Compelled to face their dire need, Mrs. Hunter broke out into bitter invective against those whom she regarded as the cause of their poverty.

"Aunty," protested Mara, almost irritably, for her nerves were sadly worn, "what good can such words do? We must live, I suppose, and you must advise me."

"Mara, I am almost tempted to believe that you regret—"

"Aunty, you must fix your mind on the only question to be considered. What are we to do? You know our money is almost gone."

Mrs. Hunter's only response was to stare blankly at her niece. She could economize and be content with very little as long as her habitual trains of thought were not interrupted and she could maintain her proud seclusion. Accustomed to remote plantation life, she knew little of the ways of the modern world, and much less of the methods by which a woman could obtain a livelihood from it. To the very degree that she had lived in the memories and traditions of the past, she had unfitted herself to understand the conditions of present life or to cope with its requirements. Now she was practically helpless. "We can't go and reveal our situation to our friends," she began hesitatingly.

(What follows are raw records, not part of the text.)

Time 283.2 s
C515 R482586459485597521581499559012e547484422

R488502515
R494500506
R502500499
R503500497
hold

"Certainly not," said Mara, "for most of them have all they can do to sustain themselves, and I would rather starve than live on the charity of those on whom we have no claim."

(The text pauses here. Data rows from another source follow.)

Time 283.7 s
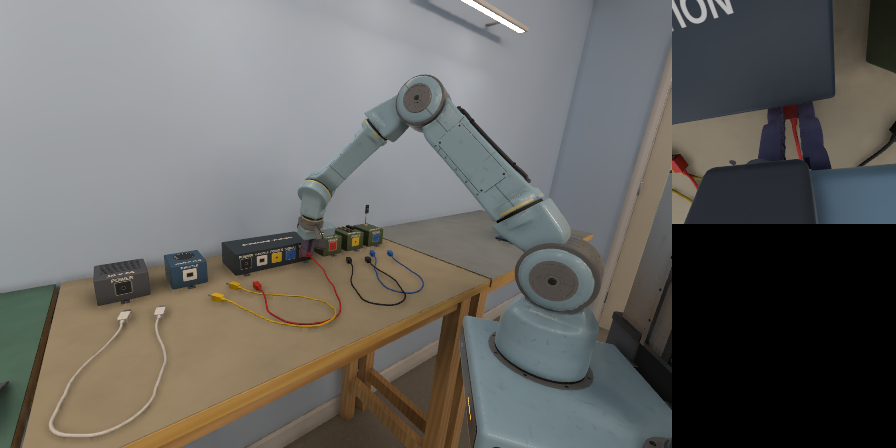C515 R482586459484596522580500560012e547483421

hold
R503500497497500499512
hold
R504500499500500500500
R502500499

"We might take less expensive rooms."

"What good would that do, Aunty? If we can't earn anything, five dollars will be as hard to raise as ten."

"Oh, to think that people of the very best blood in the State, who once had scores of slaves to work for them, should be so wronged, robbed and reduced!"

Mara heaved a long, weary sigh, and Clancy's words would repeat themselves again and again. She saw how utterly incapable her aunt was to render any assistance in their desperate straits. Even the stress of their present emergency could not prevent her mind from vainly reverting to a past that was gone forever. Again her confidence was more severely shaken as she was compelled to doubt the wisdom of their habits of seclusion and reticence, of living on from year to year engrossed by memories, instead of adapting themselves to a new order of things which they were powerless to prevent. "Truly," she thought, "my father and mother never could have wished me to be in this situation out of love for them. It is true I could never go to the length that he does without great hypocrisy, and I do not see the need of it. I can never forget the immense wrong done to me and mine, but Aunty should have taught me something more than indignation and hostility, however just the causes for them may be."